Is your life more like a set of sprints or a marathon?

Have a focused week,

Martin

A few thoughts

Empty stomach productivity. I try not to have breakfast before noon since I feel most productive on an empty (or at least not full) stomach. For this same reason I've settled on a two meal a day eating schedule – breakfast around noon, lunch around 6-7pm. Not sure about drawbacks but seems to be going well so far.

Living closer to the sky. Last time I was in Philadelphia I lived in a suite on the second floor with a lovely view of the Independence National Historical Park. Lovely view, but the apartment was very dark (my own apartment is on the 5th floor). This time I'm living on the 7th floor with my windows facing my neighbors', but I still love this place. There's something captivating about higher floors.

Enjoyed this

The Morality of Having Kids in a Magical, Maybe Simulated World "In ENERGY, humanity is roughly as ethical as it can afford to be. When food was scarce, it was acceptable to kill neighboring tribes to take their food. When machine labor was scarce, it was acceptable to enslave other human beings and force them to labor. Today, we allow billions of people to live in energy poverty because fossil fuels are a scarce resource."
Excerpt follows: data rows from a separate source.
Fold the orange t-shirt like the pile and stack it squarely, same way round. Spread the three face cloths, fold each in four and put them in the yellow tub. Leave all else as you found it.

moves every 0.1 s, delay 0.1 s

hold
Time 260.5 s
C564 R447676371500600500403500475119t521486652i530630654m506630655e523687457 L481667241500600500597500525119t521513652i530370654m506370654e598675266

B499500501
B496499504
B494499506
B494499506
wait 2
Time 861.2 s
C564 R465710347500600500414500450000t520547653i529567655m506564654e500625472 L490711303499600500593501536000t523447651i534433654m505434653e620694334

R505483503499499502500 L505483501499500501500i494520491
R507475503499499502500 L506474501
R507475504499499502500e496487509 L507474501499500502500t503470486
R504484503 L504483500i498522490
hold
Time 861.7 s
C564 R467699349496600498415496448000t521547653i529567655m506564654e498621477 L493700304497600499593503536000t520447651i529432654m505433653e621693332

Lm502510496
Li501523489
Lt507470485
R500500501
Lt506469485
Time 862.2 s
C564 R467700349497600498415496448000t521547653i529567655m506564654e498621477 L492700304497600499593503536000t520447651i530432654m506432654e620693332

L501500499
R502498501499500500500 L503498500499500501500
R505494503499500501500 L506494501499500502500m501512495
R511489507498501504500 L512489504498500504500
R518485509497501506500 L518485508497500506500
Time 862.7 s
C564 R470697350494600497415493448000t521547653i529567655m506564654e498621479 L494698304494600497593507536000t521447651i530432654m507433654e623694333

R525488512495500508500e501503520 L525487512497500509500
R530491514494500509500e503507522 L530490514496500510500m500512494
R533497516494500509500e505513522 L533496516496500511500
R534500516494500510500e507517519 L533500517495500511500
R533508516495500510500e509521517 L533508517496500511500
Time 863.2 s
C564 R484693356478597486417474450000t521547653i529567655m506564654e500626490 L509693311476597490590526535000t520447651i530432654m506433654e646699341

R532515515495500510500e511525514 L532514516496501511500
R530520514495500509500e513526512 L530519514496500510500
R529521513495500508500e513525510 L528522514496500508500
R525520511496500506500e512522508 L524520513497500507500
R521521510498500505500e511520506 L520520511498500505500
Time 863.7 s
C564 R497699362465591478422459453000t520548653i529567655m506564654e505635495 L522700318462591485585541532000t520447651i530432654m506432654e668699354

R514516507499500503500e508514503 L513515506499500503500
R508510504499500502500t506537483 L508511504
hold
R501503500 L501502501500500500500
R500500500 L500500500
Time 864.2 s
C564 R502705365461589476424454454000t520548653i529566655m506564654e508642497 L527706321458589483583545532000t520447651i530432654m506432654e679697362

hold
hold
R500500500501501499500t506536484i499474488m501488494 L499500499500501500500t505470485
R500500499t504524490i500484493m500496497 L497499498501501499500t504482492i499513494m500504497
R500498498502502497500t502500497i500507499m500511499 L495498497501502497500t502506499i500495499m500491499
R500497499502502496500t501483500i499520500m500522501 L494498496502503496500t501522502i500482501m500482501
My techno-optimism "Thanks to the internet, most people around the world have access to information at their fingertips that would have been unobtainable twenty years ago. The global economy is becoming more accessible thanks to improvements in international payments and finance. Global poverty is rapidly dropping. Thanks to online maps, we no longer have to worry about getting lost in the city, and if you need to get back home quickly, we now have far easier ways to call a car to do so."

The fun part

Went to a college basketball game on Saturday and it was a lot of flags and eagles!